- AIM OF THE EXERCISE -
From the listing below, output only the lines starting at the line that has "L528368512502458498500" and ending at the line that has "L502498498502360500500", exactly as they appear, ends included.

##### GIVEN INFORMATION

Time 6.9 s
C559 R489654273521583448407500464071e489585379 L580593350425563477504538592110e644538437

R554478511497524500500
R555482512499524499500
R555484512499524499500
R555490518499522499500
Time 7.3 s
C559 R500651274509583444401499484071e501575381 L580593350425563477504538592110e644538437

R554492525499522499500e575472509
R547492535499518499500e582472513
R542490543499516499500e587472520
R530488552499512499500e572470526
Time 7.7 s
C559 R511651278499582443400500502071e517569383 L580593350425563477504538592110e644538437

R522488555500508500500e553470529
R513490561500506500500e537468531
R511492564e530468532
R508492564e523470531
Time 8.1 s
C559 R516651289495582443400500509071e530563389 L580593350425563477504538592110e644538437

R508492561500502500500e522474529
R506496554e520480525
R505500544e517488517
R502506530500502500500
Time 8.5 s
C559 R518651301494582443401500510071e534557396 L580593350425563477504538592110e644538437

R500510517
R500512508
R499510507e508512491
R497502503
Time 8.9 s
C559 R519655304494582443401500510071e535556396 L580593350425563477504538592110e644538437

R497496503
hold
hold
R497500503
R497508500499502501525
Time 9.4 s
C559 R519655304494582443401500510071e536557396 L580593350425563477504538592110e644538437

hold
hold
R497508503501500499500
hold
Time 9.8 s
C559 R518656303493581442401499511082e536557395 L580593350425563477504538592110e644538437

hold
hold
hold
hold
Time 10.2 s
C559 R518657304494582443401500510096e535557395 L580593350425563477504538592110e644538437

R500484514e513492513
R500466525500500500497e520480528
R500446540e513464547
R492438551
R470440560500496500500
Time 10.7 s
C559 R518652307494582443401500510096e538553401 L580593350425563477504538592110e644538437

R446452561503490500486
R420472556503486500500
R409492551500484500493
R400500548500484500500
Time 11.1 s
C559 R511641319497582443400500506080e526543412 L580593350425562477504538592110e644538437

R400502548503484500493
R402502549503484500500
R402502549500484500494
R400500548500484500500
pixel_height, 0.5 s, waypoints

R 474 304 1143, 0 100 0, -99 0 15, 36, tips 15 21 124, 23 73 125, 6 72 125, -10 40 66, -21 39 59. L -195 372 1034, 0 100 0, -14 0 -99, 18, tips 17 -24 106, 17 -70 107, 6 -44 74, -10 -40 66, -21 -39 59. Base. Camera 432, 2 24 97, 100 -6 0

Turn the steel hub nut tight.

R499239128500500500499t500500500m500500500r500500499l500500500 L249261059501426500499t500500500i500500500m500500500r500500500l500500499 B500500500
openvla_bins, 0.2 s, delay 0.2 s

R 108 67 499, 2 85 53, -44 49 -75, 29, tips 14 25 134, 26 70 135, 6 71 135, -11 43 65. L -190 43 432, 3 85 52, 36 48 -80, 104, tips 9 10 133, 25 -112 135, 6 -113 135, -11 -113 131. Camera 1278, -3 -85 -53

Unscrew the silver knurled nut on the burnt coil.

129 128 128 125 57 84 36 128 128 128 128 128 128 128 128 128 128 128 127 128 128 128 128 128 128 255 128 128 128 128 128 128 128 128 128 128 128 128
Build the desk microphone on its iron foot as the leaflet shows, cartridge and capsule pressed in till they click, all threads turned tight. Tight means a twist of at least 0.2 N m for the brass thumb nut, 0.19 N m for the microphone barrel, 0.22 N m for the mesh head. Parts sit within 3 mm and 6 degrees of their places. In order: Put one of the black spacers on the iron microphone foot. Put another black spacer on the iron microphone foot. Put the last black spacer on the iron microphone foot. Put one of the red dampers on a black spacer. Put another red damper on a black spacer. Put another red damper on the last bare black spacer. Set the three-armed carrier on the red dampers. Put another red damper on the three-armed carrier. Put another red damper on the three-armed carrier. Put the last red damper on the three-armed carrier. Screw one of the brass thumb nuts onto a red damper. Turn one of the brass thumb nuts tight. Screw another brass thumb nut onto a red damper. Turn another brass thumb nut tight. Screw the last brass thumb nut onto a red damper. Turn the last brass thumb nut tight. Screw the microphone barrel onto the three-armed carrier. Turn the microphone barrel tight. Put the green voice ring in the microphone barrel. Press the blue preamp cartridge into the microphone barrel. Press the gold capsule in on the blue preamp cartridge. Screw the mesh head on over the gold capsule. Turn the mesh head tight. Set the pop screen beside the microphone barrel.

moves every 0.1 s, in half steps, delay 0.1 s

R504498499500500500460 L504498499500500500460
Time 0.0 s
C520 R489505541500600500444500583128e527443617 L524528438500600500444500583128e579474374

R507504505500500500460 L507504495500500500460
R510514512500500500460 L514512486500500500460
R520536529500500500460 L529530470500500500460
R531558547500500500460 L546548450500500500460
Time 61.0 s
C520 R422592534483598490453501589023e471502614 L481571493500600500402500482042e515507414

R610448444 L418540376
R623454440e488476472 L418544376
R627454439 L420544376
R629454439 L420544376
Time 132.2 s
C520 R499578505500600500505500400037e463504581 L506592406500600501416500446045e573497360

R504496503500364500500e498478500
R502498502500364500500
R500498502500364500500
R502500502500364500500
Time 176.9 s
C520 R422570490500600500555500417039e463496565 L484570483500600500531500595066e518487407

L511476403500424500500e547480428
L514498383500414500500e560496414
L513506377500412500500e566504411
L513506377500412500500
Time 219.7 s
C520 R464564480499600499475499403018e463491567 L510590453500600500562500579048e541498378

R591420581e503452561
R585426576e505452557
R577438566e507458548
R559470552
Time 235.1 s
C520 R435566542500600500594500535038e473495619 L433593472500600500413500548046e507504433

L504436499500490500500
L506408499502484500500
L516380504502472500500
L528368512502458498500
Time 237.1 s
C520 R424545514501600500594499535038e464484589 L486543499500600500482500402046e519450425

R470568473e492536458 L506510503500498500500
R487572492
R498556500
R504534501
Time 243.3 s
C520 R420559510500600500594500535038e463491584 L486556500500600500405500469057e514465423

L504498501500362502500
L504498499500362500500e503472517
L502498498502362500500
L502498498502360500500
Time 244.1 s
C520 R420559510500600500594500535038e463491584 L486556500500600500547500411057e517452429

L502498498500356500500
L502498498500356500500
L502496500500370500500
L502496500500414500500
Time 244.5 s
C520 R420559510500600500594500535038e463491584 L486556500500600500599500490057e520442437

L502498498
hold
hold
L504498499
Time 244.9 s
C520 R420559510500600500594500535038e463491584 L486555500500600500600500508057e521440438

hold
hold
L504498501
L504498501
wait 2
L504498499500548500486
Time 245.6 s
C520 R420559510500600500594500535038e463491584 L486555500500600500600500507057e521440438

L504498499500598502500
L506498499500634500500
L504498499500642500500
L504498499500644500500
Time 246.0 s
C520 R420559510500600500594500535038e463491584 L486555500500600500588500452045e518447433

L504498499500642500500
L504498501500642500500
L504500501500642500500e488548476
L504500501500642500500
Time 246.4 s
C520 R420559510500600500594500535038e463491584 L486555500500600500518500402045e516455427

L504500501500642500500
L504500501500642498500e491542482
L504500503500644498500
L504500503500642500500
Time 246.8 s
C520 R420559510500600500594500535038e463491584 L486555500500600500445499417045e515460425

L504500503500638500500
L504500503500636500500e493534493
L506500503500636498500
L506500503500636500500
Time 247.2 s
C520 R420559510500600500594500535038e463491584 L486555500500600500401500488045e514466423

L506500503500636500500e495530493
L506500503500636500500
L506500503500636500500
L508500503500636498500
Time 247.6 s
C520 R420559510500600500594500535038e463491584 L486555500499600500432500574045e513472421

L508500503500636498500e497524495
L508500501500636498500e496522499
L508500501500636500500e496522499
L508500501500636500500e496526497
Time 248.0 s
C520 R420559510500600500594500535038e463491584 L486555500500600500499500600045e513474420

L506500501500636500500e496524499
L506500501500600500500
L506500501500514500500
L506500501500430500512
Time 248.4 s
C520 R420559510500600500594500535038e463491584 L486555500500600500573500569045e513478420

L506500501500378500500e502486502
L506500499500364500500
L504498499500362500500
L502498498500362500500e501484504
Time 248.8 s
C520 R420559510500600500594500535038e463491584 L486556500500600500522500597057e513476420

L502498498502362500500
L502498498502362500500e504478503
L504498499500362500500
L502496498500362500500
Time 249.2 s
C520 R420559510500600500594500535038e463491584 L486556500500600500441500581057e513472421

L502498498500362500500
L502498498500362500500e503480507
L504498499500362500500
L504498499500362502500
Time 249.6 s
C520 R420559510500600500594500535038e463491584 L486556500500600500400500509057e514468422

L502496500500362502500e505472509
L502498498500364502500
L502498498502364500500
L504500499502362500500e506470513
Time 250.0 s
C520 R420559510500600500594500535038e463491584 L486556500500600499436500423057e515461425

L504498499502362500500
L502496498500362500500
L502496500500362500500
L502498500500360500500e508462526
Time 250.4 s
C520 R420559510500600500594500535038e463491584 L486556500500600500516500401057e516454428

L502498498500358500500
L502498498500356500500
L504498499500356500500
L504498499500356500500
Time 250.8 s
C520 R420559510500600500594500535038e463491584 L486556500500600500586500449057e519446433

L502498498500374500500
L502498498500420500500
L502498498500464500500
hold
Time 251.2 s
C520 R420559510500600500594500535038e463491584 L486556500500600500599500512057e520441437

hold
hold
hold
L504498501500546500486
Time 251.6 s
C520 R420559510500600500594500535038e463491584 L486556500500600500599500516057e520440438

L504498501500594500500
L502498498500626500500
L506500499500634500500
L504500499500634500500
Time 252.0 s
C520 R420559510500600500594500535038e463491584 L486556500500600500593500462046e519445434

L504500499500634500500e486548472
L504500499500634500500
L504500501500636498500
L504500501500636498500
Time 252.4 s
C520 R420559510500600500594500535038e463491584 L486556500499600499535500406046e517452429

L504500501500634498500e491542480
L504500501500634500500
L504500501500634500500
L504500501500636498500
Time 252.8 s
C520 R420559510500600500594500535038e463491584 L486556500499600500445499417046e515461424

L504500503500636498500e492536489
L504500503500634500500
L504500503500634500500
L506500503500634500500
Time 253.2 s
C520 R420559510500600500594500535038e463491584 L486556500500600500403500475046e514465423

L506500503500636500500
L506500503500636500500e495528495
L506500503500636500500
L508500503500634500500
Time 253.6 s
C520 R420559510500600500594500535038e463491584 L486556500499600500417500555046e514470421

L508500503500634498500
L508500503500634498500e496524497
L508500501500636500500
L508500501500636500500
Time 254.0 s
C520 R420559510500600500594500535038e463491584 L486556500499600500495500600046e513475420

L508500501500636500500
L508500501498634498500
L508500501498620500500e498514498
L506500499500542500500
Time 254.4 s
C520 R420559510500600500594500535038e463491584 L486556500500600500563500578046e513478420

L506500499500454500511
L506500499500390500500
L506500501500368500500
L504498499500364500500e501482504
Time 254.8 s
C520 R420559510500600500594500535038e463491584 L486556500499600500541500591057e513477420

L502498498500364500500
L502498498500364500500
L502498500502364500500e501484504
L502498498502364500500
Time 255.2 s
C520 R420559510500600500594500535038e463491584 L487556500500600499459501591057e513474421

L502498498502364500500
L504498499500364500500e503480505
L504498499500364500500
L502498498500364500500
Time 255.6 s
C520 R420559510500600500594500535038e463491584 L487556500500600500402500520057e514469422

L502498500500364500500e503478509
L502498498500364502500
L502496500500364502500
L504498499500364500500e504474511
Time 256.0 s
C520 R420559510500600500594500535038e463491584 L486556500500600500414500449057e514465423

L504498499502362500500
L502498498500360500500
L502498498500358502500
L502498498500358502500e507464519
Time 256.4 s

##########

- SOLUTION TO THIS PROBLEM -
L528368512502458498500
Time 237.1 s
C520 R424545514501600500594499535038e464484589 L486543499500600500482500402046e519450425

R470568473e492536458 L506510503500498500500
R487572492
R498556500
R504534501
Time 243.3 s
C520 R420559510500600500594500535038e463491584 L486556500500600500405500469057e514465423

L504498501500362502500
L504498499500362500500e503472517
L502498498502362500500
L502498498502360500500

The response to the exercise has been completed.